Enfim, um tema atual discutido com os estudantes de Ensino Médio, mostrados fatos que acontecem, muitos textos bons saem e nos surpreendemos.

quarta-feira, 10 de agosto de 2016

Anúncios e argumentação



Fazer os estudantes entenderem o que é argumentação é às vezes complicado. Porém, se trouxermos algo mais concreto e do cotidiano deles tudo pode se tornar mais fácil. 

Um anúncio publicitário traz consigo argumentos para convencer um determinado público a comprar um produto ou serviço. E aí é que está a chave: argumentos também são usados, claro, em uma argumentação.

 Assim, o conceito de argumento pode tornar-se mais objetivo aos olhos dos alunos e, usando a imaginação e sem perceber, eles mesmos argumentarão sobre um produto inventado por eles mesmos. 

Foi justamente essa atividade proposta aqui, criar um produto e argumentar tão bem para convencer o leitor a comprar esse produto.

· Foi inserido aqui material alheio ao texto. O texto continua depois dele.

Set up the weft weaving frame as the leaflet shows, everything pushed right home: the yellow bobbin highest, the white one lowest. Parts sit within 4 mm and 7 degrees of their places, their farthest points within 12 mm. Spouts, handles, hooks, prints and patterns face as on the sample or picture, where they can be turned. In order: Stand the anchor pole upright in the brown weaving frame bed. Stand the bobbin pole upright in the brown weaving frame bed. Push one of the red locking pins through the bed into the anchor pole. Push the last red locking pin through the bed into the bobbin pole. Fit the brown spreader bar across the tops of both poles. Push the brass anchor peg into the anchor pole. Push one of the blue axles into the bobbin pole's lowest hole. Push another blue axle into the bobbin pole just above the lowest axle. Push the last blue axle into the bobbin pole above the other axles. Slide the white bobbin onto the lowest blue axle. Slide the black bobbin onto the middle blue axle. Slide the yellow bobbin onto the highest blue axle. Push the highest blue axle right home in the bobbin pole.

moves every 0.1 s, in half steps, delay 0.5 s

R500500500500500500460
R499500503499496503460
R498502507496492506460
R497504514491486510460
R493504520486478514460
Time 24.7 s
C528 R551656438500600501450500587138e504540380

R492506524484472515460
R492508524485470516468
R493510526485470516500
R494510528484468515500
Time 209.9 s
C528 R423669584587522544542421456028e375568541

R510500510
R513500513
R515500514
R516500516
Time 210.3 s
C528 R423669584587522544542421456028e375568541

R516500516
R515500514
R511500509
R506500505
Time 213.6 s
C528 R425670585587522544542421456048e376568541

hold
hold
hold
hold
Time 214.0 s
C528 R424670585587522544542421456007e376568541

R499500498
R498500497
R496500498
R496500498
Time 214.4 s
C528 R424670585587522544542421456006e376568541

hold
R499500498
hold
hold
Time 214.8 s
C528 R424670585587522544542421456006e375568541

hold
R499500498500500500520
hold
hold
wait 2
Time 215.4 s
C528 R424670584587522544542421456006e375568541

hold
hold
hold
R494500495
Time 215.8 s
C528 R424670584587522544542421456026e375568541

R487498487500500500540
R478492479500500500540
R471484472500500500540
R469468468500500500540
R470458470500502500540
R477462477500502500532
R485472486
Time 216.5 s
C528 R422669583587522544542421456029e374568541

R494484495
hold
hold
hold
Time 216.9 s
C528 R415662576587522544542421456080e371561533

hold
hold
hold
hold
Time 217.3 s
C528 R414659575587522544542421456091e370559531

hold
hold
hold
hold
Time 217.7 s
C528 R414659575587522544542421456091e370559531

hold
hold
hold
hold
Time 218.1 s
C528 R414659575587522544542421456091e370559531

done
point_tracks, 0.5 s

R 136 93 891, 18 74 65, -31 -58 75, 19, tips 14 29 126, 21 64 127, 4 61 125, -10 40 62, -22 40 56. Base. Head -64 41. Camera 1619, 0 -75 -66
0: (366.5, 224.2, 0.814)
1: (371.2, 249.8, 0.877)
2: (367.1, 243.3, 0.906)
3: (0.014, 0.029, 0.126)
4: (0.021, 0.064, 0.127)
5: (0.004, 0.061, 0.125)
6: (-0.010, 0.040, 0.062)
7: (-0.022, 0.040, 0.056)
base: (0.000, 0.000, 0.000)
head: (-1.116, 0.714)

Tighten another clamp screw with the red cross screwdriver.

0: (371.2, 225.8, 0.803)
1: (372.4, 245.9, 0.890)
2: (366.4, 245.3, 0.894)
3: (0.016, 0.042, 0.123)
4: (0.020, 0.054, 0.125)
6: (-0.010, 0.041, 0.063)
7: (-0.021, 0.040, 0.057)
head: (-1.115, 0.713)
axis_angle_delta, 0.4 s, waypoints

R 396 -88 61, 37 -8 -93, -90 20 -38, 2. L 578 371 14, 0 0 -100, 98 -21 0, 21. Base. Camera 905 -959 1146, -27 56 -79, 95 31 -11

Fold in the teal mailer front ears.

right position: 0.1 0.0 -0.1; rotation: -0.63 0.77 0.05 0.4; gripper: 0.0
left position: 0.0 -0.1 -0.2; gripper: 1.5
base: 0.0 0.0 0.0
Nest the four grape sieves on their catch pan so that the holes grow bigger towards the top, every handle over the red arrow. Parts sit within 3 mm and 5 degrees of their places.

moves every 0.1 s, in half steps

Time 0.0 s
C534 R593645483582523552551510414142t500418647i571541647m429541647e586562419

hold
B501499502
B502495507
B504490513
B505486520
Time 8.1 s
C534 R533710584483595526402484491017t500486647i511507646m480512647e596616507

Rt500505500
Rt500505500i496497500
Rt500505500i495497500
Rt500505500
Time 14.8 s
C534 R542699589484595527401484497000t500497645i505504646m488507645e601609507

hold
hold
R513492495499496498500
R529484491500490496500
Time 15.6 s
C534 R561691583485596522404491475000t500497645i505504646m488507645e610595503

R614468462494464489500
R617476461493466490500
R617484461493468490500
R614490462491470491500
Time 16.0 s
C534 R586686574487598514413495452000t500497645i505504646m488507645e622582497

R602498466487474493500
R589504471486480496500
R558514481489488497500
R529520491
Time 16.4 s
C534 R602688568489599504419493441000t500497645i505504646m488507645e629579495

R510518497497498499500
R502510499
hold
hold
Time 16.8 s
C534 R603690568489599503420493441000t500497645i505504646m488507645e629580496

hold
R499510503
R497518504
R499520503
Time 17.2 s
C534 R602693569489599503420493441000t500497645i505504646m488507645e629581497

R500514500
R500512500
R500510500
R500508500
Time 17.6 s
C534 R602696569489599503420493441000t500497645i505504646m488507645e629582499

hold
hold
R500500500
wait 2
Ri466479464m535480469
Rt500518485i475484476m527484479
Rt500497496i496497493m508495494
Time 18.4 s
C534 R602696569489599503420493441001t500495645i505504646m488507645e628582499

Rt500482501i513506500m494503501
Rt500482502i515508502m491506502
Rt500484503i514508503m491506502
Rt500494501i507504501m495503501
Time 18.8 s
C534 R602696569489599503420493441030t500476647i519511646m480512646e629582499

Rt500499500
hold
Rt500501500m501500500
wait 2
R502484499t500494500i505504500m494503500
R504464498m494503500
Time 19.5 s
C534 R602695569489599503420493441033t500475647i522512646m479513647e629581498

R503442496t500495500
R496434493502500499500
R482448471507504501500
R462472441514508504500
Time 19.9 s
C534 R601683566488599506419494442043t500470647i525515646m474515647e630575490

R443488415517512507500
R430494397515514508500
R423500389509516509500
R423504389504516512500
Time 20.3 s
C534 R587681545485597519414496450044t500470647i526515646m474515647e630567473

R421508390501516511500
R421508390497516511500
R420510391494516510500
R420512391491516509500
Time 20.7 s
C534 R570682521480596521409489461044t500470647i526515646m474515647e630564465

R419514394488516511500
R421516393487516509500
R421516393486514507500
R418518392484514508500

E daí, surge de tudo, abridor de garrafa que só abre boas bebidas, tênis com asas e molas, árvore do dinheiro (compre as sementes), cola que passando na folha dá a resposta a uma questão... E por aí voa a imaginação dos adolescentes. Imaginação e ótimos argumentos a serem explorados com eles!

OBS- Essa atividade pode ser trabalhada juntamente com o professor de artes e não apenas de Língua Portuguesa. Os anúncios podem ser feitos em papel ou vídeo. 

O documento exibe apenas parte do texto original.